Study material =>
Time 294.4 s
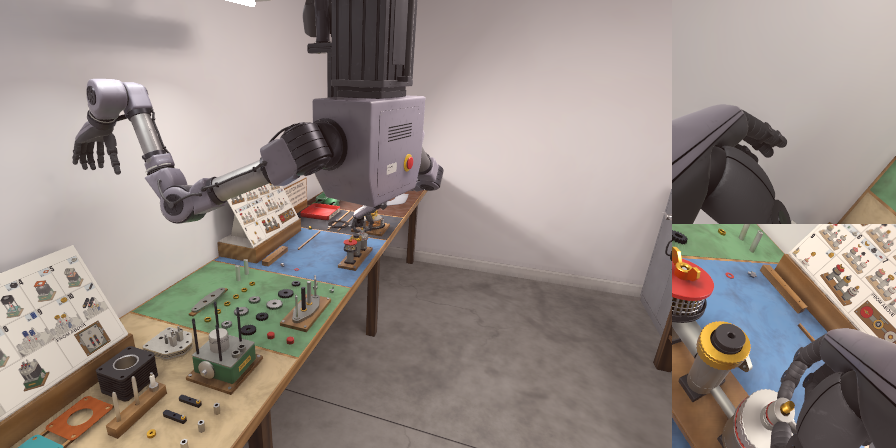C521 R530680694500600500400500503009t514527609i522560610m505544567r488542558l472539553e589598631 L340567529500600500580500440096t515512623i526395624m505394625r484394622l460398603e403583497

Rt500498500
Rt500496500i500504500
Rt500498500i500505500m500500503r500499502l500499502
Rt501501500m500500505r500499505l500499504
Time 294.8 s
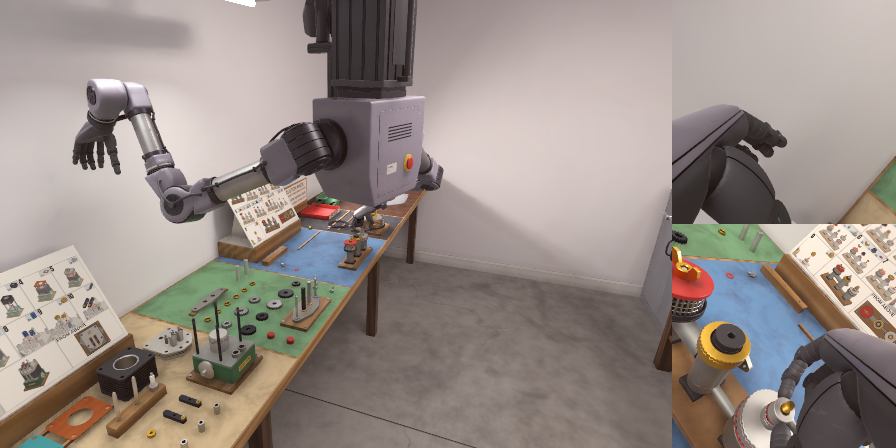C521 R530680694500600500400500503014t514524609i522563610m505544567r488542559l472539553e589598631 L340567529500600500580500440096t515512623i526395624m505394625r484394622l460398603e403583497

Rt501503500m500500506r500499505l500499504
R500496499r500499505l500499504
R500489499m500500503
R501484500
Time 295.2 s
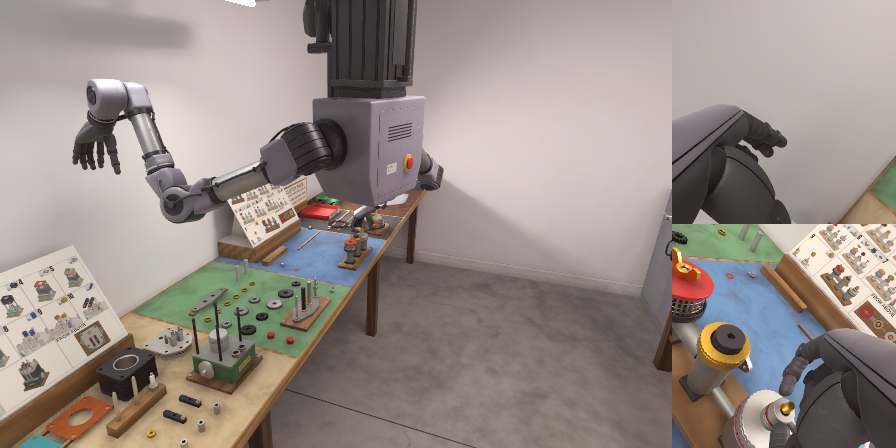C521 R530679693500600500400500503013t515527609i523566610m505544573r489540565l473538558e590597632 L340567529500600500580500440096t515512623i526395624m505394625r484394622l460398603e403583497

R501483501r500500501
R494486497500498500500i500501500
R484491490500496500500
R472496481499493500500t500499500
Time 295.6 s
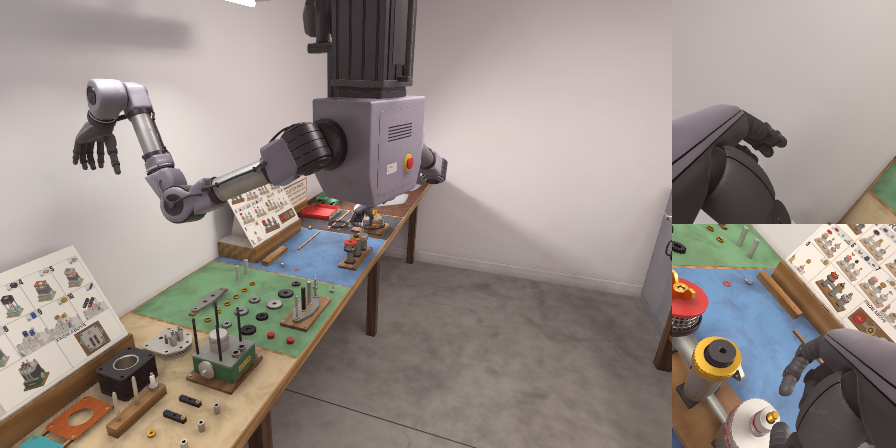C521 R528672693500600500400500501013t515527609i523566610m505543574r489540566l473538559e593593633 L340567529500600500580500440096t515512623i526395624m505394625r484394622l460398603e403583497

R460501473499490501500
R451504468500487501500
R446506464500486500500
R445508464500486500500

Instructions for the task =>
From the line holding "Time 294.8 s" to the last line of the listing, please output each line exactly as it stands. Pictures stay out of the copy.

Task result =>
Time 294.8 s
C521 R530680694500600500400500503014t514524609i522563610m505544567r488542559l472539553e589598631 L340567529500600500580500440096t515512623i526395624m505394625r484394622l460398603e403583497

Rt501503500m500500506r500499505l500499504
R500496499r500499505l500499504
R500489499m500500503
R501484500
Time 295.2 s
C521 R530679693500600500400500503013t515527609i523566610m505544573r489540565l473538558e590597632 L340567529500600500580500440096t515512623i526395624m505394625r484394622l460398603e403583497

R501483501r500500501
R494486497500498500500i500501500
R484491490500496500500
R472496481499493500500t500499500
Time 295.6 s
C521 R528672693500600500400500501013t515527609i523566610m505543574r489540566l473538559e593593633 L340567529500600500580500440096t515512623i526395624m505394625r484394622l460398603e403583497

R460501473499490501500
R451504468500487501500
R446506464500486500500
R445508464500486500500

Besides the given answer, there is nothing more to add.